Auch sonst hat Christa Jans mit dem vielen Grün ringsherum ihre liebe Not – angefangen mit dem Laub im Herbst. 57 Säcke mit 200 Litern Fassungsvermögen bekomme sie damit jedes Jahr gefüllt. Dabei leistet ihr ein elektrischer Sauger Unterstützung, auf den jedes städtische Grünflächenamt stolz wäre. Außerdem haben sie und ihr Mann die komplette Terrassenpflasterung erneuern lassen, da diese durch die Blütenwolle im Frühling und Gerbstoffe der Blätter im Herbst „vollkommen hin“ gewesen sei, berichtet die Mönchengladbacherin. Und der Schatten, den die Bäume spenden, bewirke Pilz- und Flechtenbefall auf Steinflächen und schade unter anderem dem Rasen.

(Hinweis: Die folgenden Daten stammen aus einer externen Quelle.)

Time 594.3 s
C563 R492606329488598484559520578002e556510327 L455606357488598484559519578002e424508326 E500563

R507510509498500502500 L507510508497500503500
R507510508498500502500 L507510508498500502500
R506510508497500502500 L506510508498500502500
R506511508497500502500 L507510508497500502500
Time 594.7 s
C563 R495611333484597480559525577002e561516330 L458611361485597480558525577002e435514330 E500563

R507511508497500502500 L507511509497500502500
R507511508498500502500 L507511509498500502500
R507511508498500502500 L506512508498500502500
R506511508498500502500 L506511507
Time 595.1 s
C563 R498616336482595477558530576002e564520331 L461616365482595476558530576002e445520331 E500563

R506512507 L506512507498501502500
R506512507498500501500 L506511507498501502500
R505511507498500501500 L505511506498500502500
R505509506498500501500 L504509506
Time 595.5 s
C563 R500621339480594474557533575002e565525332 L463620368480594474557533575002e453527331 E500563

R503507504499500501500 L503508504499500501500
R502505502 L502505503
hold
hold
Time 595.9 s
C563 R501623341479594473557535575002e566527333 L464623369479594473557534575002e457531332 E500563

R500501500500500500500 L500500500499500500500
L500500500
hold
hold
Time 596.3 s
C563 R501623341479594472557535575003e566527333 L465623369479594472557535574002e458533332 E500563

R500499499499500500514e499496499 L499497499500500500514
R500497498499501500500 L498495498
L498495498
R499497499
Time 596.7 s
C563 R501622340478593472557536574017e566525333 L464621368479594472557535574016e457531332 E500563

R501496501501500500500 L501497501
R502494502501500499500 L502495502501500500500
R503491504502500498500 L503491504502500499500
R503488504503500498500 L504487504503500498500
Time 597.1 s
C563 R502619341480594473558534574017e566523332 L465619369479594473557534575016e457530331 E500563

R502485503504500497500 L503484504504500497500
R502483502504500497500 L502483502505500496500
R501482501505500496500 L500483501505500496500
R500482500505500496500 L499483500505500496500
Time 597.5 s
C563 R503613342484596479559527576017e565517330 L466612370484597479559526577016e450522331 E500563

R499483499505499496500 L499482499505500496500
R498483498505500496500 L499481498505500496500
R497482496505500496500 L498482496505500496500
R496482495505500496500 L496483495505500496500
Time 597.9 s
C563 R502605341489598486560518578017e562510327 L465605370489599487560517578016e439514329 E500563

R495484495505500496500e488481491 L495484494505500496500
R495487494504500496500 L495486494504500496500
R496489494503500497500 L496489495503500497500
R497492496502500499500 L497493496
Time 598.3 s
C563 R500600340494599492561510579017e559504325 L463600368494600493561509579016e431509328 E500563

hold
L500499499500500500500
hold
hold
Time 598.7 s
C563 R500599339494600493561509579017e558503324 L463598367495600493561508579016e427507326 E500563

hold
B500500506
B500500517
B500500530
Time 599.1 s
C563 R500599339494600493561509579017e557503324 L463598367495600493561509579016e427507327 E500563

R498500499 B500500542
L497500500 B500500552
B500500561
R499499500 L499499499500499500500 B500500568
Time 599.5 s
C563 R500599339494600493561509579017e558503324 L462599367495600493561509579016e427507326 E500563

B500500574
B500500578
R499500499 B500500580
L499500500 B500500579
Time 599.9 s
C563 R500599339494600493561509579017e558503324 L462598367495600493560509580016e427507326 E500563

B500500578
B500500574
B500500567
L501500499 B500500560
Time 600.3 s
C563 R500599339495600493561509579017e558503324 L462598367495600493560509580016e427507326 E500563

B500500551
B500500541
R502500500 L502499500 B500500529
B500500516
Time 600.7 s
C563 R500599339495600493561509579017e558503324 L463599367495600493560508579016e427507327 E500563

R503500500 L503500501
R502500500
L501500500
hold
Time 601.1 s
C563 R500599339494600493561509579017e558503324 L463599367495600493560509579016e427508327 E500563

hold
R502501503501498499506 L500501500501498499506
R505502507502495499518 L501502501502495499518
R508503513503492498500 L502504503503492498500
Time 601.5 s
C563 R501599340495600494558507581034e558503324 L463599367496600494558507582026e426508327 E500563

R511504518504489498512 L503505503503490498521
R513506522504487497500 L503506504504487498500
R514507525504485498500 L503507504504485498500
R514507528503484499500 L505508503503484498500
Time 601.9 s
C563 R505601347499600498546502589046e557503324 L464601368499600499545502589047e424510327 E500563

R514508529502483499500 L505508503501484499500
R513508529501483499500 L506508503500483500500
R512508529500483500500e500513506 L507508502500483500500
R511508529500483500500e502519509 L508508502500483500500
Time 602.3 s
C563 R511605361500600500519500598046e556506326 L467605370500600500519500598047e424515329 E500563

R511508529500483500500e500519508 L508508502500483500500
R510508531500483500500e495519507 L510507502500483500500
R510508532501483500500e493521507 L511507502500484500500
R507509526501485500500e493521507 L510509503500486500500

Insgesamt, so kalkulieren die Jans, hätten sie in den vergangenen 20 Jahren aufgrund der Bäume Kosten von 96.000 Euro gehabt. Was sie zusätzlich irritiert: In den vergangenen Jahren habe die Mags wiederholt Fällungen vorgenommen, deren Notwendigkeit das Paar anzweifelt – etwa an der Dahler Landwehr oder vor der evangelischen Kirche in Odenkirchen. Christa Jans hat entsprechende Presseberichte gesammelt und sagt: „Da steht man als Bürger da und hat den Mund auf.“

Auf der Fällliste der Mags steht die Hainbuche trotz der Bemühungen der Jans nicht. Das Unternehmen teilt auf Anfrage mit, dass der Baum regelmäßig kontrolliert werde. Weiter heißt es: „Von der Buche geht gegenwärtig keine Gefahr aus, denn der Schaden hat keine Auswirkung auf die Bruchsicherheit.“ Damit ein Baum gefällt werde, müsse er entweder abgestorben sein oder eine erhebliche Gefahr darstellen, die durch Beschnitt nicht behoben werden könnten. „Beides ist bei der Hainbuche an der Charlottenstraße nicht der Fall.“ Die Kontrollen würden fortgeführt: „Sollte sich der Baumzustand verschlechtern, werden wir weitere Maßnahmen durchführen, ggf. auch eine Fällung.“ Zudem weist die Mags darauf hin, „dass man auch bei einem gesunden Baum nicht zu 100 Prozent einen Astabbruch oder Umsturz ausschließen kann.“

Christa Jans schüttelt denn auch den Kopf, wenn man sie fragt, ob sie meint, dass der Baum in absehbarer Zeit gefällt werden wird. Dass er hingegen demnächst von selbst umkippen könnte – das hält sie für durchaus möglich.